2024 saw volume increasing across the board from an already high comparable base.  

•       LPG volume was slightly up. The main drivers for growth over the year were Autogas in Spain and France, where recent hybrid systems including LPG developed at an interesting pace. Bulk in France, Portugal and Morocco were also strong contributors, with continued increases in market shares. These strong dynamics were partially offset by softer packed and bulk demand in South Africa. Gross margin grew in line with volume and unit margin remained stable.

•       As regards fuel:

o    In the retail business (service stations representing 51% of fuel volume and 55% of fuel gross margin) volume grew by +1% over the year. Gross margin decreased by -10%, driven by

§   Increasing volume in East Africa, with Kenya, Ethiopia and Rwanda leading the way thanks to the opening of new service-stations. Madagascar also saw significant volume growth over the year, benefiting from optimised inventory management, avoiding product shortage, key competitive advantage. As a reminder, 2023 had seen exceptional elements in Madagascar and in Kenya, leading to a particularly high comparable base on retail gross margins;

§   Activity continued to be very dynamic in the Caribbean, with Jamaica, Barbados, and Guyana performing way above expectations. The situation in Haiti continues to weigh on the global picture. 

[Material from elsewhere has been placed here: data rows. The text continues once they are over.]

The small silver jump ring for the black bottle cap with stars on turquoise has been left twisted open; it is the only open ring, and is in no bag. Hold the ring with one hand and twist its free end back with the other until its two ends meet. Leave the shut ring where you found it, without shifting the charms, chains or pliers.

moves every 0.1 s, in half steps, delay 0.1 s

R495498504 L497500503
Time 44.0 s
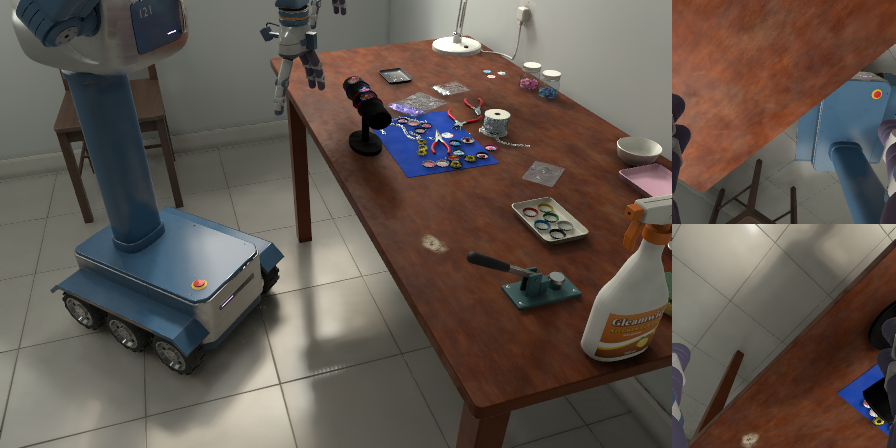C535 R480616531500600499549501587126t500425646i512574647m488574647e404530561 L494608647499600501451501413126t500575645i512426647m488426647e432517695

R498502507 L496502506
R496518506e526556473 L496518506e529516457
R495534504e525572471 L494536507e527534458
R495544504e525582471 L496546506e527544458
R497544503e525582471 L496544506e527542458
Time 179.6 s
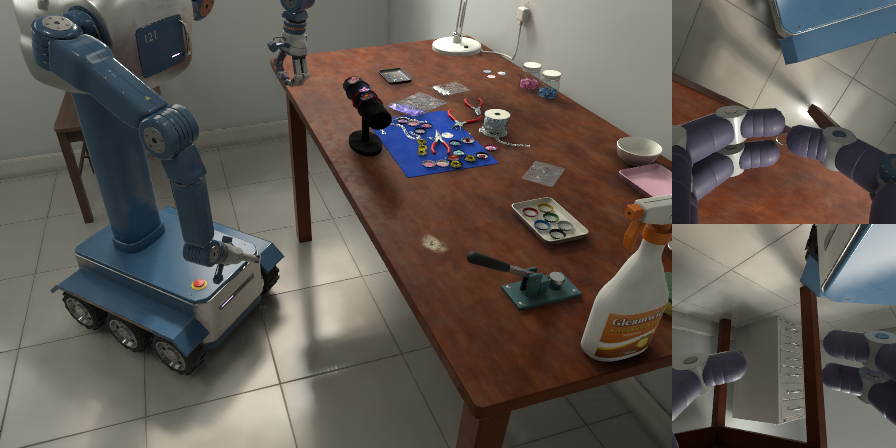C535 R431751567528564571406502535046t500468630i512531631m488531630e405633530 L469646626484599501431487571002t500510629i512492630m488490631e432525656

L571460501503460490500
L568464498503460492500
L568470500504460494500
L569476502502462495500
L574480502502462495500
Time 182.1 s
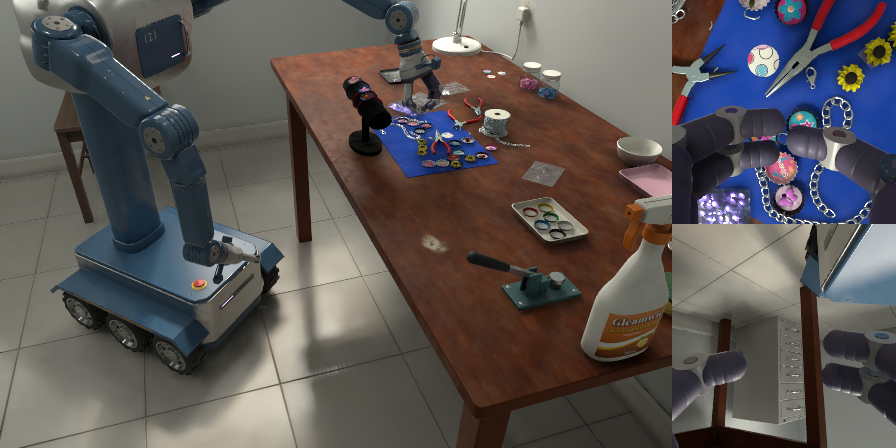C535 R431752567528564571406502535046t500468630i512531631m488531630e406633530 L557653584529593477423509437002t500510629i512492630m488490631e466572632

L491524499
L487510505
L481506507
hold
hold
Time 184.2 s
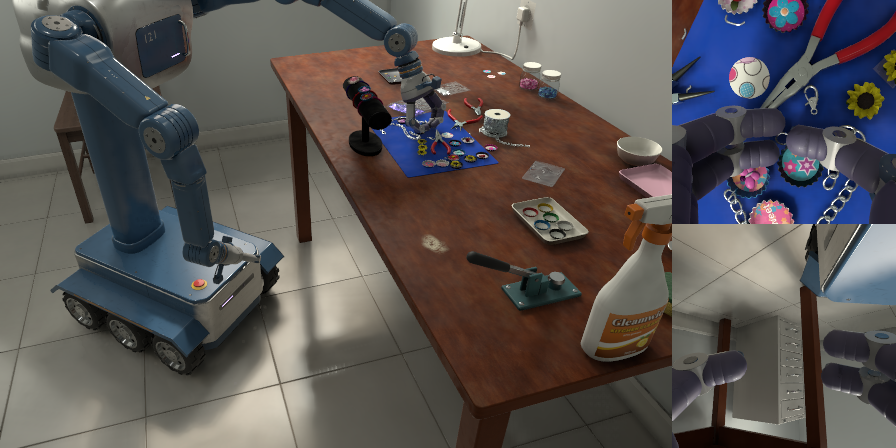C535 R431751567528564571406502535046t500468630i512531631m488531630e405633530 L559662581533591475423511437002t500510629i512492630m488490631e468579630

o    The Commercial and Industrial business (C&I, representing 27% of fuel volume and 25% of fuel gross margin) increased by 4% in volume and 1% in gross margin over the period, led by Guyana and Barbados. o The aviation segment (representing 19% of fuel volume and 16% of fuel gross margin) was very dynamic with volume growth reaching +25% over 2024 and gross margin at +14%. This performance was driven by Kenya and by the Eastern Caribbean region, where airlines increased their frequencies, but pressure on margins remained high due to the decrease in Oil price and accrued competition.

•       Bitumen volume was up 10% yoy, mainly driven by Togo and South Africa, offsetting the lower demand in Nigeria. When restated for the passthrough of FX impact to customers in 2023, gross margin showed a +14% increase yoy.

In Q4 2024, margins remained stable yoy despite an increase in volume of +7% yoy, illustrating an improving demand for bitumen and a slight recovery of fuel retail distribution in Africa, but continued pressure on margins. The adjustment in the pricing formula for retail distribution in Kenya which was initially expected to take place in the second half of 2024 has not happened in 2024. This delay generates a gap between Rubis inflow and its costs, thereby degrading margins.

2.     ENERGY DISTRIBUTION - SUPPORT & SERVICES

The dynamics observed since the beginning of 2024 in the Support & Services activity have continued over Q4, leading to a yearly global volume growth of 5% and margins down 10%. 

In the Caribbean, the strong momentum in trading activity pursued its dynamic pace with +30% in volume and +26% gross margin over the year, benefiting fully from the two vessels acquired in 2023.

In Africa, the lower level in bitumen shipping activity was under control over the last quarter with a -18% decrease in volume but improved margins (+19%). Over the year, bitumen shipping was down 33% in volume and 5% in margin.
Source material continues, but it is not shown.